Amazon SageMaker Notebooks now export Jupyter logs to Amazon Cloudwatch – All roads eventually lead to CloudWatch Logs, itself attempting to become my new favorite database.
AWS Global Accelerator Now Supports Client IP Address Preservation for Application Load Balancer Endpoints – I think that in a world of accelerating climate change, AWS’s speeding the Earth’s rotation is simply irresponsible.
AWS Managed Services is Now Available in US East (Ohio), Asia Pacific (Mumbai), Asia Pacific (Seoul), Canada (Central), South America (São Paulo), and US West (N. California) Regions – AWS Managed Services runs your infrastructure for you, proving that no partner is safe from AWS encroachment.
Container monitoring for Amazon ECS, EKS, and Kubernetes is now available in Amazon CloudWatch – CloudWatch continues to extend its grasp into all aspects of AWS. Containers are the next stop!
Now forward traffic between a local and remote port using Session Manager – You can now forward X11, enabling AWS Systems Manager Session Manager Window Manager.
Now select resource groups as targets for AWS Systems Manager Run Command – “Watch as I seamlessly push the latest version of my code to all of the instances I have tagged as ‘Unlucky’.”
Now use Session Manager to interactively run individual commands on instances – “Isn’t that what Session Manager does already?” “SILENCE!”
Suspend/Resume Scaling now Available in AWS Application Auto Scaling – “What did it do before” you might reasonably ask.
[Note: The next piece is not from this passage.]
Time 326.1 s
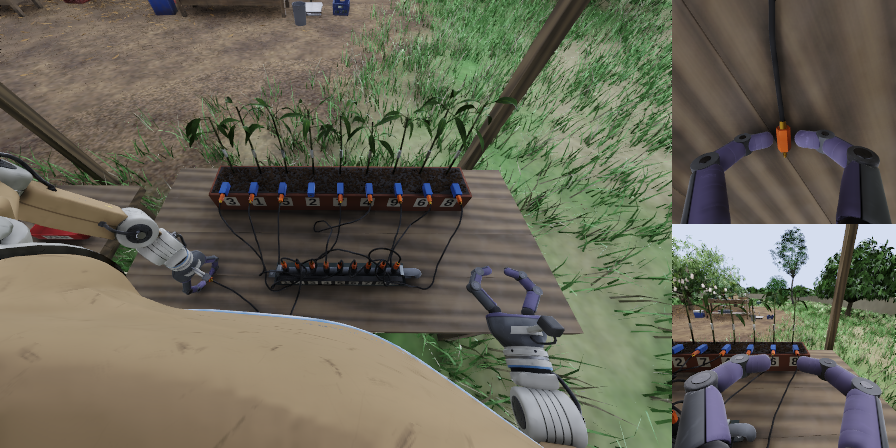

Nobody has used it, so we’re not quite sure.
Take the AWS Certified Cloud Practitioner Exam in Your Home or Office 24/7 – Now have a proctor watch you through your webcam in your home. If they hear another human being, including a small child in another room, you will instantly fail. CUSTOMER OBSESSION!
If you run cloud-detect on an instance it will tell you what cloud provider it lives within. This is the kind of crap you have to run in a “multi-cloud” environment that tries to have applications flow everywhere.
If you want to easily control AWS infra easily, check out awsctl.
Want to exploit ECR and ECS with ease? Have this offensive Cloud Container Attack Tool!
… and that’s what happened Last Week in AWS.